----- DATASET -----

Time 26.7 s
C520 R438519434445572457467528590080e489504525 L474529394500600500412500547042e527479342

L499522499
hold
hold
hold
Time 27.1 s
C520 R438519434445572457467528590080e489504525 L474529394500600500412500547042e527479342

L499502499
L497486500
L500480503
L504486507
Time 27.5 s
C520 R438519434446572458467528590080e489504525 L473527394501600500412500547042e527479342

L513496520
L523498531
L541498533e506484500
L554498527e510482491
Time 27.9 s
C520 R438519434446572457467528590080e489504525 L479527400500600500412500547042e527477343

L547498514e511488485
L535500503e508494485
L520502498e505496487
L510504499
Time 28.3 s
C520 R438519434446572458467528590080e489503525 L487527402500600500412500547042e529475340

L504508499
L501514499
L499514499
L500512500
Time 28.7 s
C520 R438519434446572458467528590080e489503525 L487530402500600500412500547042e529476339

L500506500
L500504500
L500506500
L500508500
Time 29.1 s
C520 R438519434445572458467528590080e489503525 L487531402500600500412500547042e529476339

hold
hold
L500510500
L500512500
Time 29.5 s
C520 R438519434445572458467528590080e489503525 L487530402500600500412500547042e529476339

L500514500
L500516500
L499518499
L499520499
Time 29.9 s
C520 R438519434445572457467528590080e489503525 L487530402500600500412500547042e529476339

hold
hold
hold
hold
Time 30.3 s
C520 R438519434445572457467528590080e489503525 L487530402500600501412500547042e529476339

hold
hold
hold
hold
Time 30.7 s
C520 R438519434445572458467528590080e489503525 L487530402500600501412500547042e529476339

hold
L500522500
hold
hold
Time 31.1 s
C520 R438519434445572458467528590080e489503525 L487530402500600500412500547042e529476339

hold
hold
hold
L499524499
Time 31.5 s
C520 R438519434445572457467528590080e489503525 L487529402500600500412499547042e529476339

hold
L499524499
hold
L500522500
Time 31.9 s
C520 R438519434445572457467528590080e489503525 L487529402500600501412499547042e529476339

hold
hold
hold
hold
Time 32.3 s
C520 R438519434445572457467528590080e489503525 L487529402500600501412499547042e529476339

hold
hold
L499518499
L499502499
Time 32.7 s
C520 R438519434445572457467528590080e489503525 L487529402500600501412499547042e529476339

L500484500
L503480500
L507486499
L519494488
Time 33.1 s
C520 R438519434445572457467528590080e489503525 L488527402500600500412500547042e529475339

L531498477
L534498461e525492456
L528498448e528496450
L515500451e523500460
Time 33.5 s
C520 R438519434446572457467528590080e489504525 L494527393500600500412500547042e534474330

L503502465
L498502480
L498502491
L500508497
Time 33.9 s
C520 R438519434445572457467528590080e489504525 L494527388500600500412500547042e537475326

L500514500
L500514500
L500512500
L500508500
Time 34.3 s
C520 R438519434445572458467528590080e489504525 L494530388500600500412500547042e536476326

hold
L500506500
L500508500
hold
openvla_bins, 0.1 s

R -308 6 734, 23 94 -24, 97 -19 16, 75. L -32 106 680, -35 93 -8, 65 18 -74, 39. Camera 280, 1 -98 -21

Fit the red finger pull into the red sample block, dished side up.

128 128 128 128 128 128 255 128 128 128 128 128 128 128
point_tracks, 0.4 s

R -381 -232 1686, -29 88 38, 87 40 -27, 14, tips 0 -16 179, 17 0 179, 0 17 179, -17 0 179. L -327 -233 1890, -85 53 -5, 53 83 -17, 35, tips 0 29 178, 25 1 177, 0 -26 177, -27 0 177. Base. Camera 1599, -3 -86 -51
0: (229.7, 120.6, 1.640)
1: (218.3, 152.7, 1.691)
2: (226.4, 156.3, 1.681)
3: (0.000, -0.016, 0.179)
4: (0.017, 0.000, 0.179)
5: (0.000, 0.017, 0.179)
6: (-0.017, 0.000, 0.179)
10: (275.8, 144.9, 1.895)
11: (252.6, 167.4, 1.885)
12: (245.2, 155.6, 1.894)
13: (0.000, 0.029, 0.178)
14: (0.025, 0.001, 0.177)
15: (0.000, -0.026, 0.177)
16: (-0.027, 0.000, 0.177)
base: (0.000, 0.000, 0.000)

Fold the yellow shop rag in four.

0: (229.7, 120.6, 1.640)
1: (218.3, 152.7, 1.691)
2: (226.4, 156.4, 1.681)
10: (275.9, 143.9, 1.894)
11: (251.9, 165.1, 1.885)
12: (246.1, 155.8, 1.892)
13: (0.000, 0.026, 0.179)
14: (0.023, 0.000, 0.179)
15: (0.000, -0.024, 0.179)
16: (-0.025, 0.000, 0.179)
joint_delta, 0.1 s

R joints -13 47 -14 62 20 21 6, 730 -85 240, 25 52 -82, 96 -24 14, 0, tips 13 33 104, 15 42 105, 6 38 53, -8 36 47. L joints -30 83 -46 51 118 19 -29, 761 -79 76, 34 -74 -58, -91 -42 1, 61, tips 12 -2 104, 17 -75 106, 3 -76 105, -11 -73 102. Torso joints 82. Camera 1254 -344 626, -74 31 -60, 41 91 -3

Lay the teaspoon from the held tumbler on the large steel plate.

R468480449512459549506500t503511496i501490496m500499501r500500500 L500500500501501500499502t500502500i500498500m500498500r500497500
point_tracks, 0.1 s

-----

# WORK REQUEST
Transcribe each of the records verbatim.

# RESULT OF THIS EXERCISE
Time 26.7 s
C520 R438519434445572457467528590080e489504525 L474529394500600500412500547042e527479342

L499522499
hold
hold
hold
Time 27.1 s
C520 R438519434445572457467528590080e489504525 L474529394500600500412500547042e527479342

L499502499
L497486500
L500480503
L504486507
Time 27.5 s
C520 R438519434446572458467528590080e489504525 L473527394501600500412500547042e527479342

L513496520
L523498531
L541498533e506484500
L554498527e510482491
Time 27.9 s
C520 R438519434446572457467528590080e489504525 L479527400500600500412500547042e527477343

L547498514e511488485
L535500503e508494485
L520502498e505496487
L510504499
Time 28.3 s
C520 R438519434446572458467528590080e489503525 L487527402500600500412500547042e529475340

L504508499
L501514499
L499514499
L500512500
Time 28.7 s
C520 R438519434446572458467528590080e489503525 L487530402500600500412500547042e529476339

L500506500
L500504500
L500506500
L500508500
Time 29.1 s
C520 R438519434445572458467528590080e489503525 L487531402500600500412500547042e529476339

hold
hold
L500510500
L500512500
Time 29.5 s
C520 R438519434445572458467528590080e489503525 L487530402500600500412500547042e529476339

L500514500
L500516500
L499518499
L499520499
Time 29.9 s
C520 R438519434445572457467528590080e489503525 L487530402500600500412500547042e529476339

hold
hold
hold
hold
Time 30.3 s
C520 R438519434445572457467528590080e489503525 L487530402500600501412500547042e529476339

hold
hold
hold
hold
Time 30.7 s
C520 R438519434445572458467528590080e489503525 L487530402500600501412500547042e529476339

hold
L500522500
hold
hold
Time 31.1 s
C520 R438519434445572458467528590080e489503525 L487530402500600500412500547042e529476339

hold
hold
hold
L499524499
Time 31.5 s
C520 R438519434445572457467528590080e489503525 L487529402500600500412499547042e529476339

hold
L499524499
hold
L500522500
Time 31.9 s
C520 R438519434445572457467528590080e489503525 L487529402500600501412499547042e529476339

hold
hold
hold
hold
Time 32.3 s
C520 R438519434445572457467528590080e489503525 L487529402500600501412499547042e529476339

hold
hold
L499518499
L499502499
Time 32.7 s
C520 R438519434445572457467528590080e489503525 L487529402500600501412499547042e529476339

L500484500
L503480500
L507486499
L519494488
Time 33.1 s
C520 R438519434445572457467528590080e489503525 L488527402500600500412500547042e529475339

L531498477
L534498461e525492456
L528498448e528496450
L515500451e523500460
Time 33.5 s
C520 R438519434446572457467528590080e489504525 L494527393500600500412500547042e534474330

L503502465
L498502480
L498502491
L500508497
Time 33.9 s
C520 R438519434445572457467528590080e489504525 L494527388500600500412500547042e537475326

L500514500
L500514500
L500512500
L500508500
Time 34.3 s
C520 R438519434445572458467528590080e489504525 L494530388500600500412500547042e536476326

hold
L500506500
L500508500
hold
openvla_bins, 0.1 s

R -308 6 734, 23 94 -24, 97 -19 16, 75. L -32 106 680, -35 93 -8, 65 18 -74, 39. Camera 280, 1 -98 -21

Fit the red finger pull into the red sample block, dished side up.

128 128 128 128 128 128 255 128 128 128 128 128 128 128
point_tracks, 0.4 s

R -381 -232 1686, -29 88 38, 87 40 -27, 14, tips 0 -16 179, 17 0 179, 0 17 179, -17 0 179. L -327 -233 1890, -85 53 -5, 53 83 -17, 35, tips 0 29 178, 25 1 177, 0 -26 177, -27 0 177. Base. Camera 1599, -3 -86 -51
0: (229.7, 120.6, 1.640)
1: (218.3, 152.7, 1.691)
2: (226.4, 156.3, 1.681)
3: (0.000, -0.016, 0.179)
4: (0.017, 0.000, 0.179)
5: (0.000, 0.017, 0.179)
6: (-0.017, 0.000, 0.179)
10: (275.8, 144.9, 1.895)
11: (252.6, 167.4, 1.885)
12: (245.2, 155.6, 1.894)
13: (0.000, 0.029, 0.178)
14: (0.025, 0.001, 0.177)
15: (0.000, -0.026, 0.177)
16: (-0.027, 0.000, 0.177)
base: (0.000, 0.000, 0.000)

Fold the yellow shop rag in four.

0: (229.7, 120.6, 1.640)
1: (218.3, 152.7, 1.691)
2: (226.4, 156.4, 1.681)
10: (275.9, 143.9, 1.894)
11: (251.9, 165.1, 1.885)
12: (246.1, 155.8, 1.892)
13: (0.000, 0.026, 0.179)
14: (0.023, 0.000, 0.179)
15: (0.000, -0.024, 0.179)
16: (-0.025, 0.000, 0.179)
joint_delta, 0.1 s

R joints -13 47 -14 62 20 21 6, 730 -85 240, 25 52 -82, 96 -24 14, 0, tips 13 33 104, 15 42 105, 6 38 53, -8 36 47. L joints -30 83 -46 51 118 19 -29, 761 -79 76, 34 -74 -58, -91 -42 1, 61, tips 12 -2 104, 17 -75 106, 3 -76 105, -11 -73 102. Torso joints 82. Camera 1254 -344 626, -74 31 -60, 41 91 -3

Lay the teaspoon from the held tumbler on the large steel plate.

R468480449512459549506500t503511496i501490496m500499501r500500500 L500500500501501500499502t500502500i500498500m500498500r500497500
point_tracks, 0.1 s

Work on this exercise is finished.